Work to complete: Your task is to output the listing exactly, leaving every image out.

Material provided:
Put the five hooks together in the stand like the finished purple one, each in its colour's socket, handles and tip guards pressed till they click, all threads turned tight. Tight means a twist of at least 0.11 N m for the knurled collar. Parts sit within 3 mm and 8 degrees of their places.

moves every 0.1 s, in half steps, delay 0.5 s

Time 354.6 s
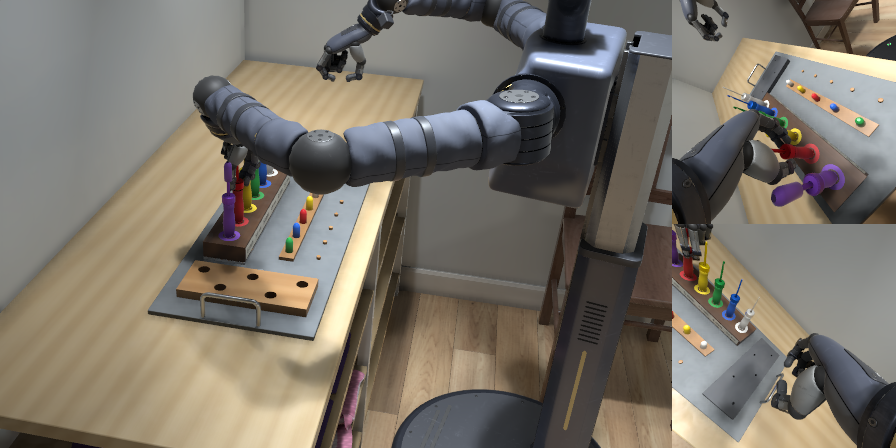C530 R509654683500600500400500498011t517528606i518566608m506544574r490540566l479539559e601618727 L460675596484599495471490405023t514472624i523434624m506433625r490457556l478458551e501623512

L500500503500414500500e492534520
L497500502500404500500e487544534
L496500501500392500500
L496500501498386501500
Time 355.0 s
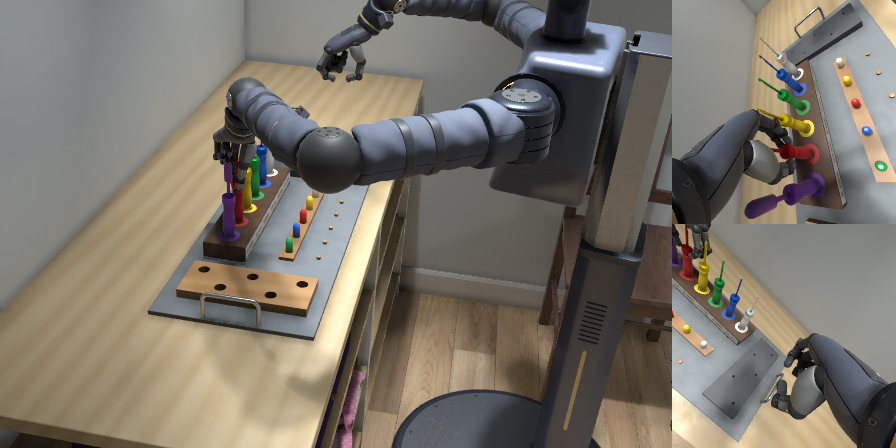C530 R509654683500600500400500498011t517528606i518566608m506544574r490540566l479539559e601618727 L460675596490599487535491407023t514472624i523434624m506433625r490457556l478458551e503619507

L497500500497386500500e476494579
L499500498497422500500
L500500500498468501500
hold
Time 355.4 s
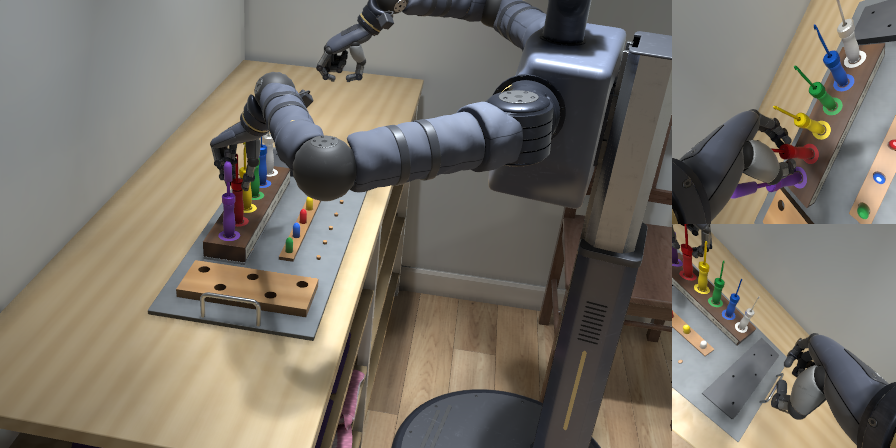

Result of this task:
Put the five hooks together in the stand like the finished purple one, each in its colour's socket, handles and tip guards pressed till they click, all threads turned tight. Tight means a twist of at least 0.11 N m for the knurled collar. Parts sit within 3 mm and 8 degrees of their places.

moves every 0.1 s, in half steps, delay 0.5 s

Time 354.6 s
C530 R509654683500600500400500498011t517528606i518566608m506544574r490540566l479539559e601618727 L460675596484599495471490405023t514472624i523434624m506433625r490457556l478458551e501623512

L500500503500414500500e492534520
L497500502500404500500e487544534
L496500501500392500500
L496500501498386501500
Time 355.0 s
C530 R509654683500600500400500498011t517528606i518566608m506544574r490540566l479539559e601618727 L460675596490599487535491407023t514472624i523434624m506433625r490457556l478458551e503619507

L497500500497386500500e476494579
L499500498497422500500
L500500500498468501500
hold
Time 355.4 s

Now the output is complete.